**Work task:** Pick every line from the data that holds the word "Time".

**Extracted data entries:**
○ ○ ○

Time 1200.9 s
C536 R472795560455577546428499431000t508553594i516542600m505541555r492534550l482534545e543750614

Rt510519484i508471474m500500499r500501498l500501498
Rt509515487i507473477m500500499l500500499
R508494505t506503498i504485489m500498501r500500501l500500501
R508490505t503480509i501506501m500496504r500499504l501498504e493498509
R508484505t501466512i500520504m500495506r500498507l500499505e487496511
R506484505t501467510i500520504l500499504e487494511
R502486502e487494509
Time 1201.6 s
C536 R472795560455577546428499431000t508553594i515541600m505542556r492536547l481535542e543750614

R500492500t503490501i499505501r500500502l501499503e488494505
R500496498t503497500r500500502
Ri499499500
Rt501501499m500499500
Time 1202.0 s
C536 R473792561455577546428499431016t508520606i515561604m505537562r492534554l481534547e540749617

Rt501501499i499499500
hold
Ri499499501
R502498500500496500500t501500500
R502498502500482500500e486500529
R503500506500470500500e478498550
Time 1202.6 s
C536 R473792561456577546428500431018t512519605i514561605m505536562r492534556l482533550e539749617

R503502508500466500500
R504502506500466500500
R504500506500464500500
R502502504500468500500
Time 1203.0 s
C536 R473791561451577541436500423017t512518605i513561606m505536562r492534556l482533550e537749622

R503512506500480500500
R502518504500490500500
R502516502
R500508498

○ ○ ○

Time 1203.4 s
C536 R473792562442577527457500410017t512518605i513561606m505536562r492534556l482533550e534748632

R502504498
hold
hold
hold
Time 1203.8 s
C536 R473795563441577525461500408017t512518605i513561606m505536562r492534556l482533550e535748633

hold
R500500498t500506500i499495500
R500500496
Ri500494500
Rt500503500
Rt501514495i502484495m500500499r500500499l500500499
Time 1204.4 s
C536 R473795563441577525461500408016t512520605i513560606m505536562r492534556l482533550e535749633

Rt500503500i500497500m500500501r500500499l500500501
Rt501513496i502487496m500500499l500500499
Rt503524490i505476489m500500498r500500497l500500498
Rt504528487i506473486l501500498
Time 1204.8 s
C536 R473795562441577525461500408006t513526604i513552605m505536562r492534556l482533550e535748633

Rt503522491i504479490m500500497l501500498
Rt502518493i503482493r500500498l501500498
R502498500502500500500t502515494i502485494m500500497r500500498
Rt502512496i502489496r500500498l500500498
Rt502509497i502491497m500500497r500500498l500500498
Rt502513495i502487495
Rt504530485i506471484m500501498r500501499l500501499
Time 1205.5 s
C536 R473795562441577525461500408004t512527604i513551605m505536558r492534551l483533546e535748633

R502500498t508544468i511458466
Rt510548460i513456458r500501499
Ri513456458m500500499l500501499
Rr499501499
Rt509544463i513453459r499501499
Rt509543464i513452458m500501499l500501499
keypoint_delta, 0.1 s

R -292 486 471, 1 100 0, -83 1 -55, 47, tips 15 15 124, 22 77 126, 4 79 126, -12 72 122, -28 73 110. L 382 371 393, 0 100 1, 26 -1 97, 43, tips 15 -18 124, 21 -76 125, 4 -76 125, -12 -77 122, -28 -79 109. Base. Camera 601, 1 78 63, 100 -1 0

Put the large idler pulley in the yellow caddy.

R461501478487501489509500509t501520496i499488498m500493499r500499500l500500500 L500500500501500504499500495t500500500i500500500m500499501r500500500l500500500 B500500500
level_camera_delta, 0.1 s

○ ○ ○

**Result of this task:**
Time 1200.9 s
Time 1201.6 s
Time 1202.0 s
Time 1202.6 s
Time 1203.0 s
Time 1203.4 s
Time 1203.8 s
Time 1204.4 s
Time 1204.8 s
Time 1205.5 s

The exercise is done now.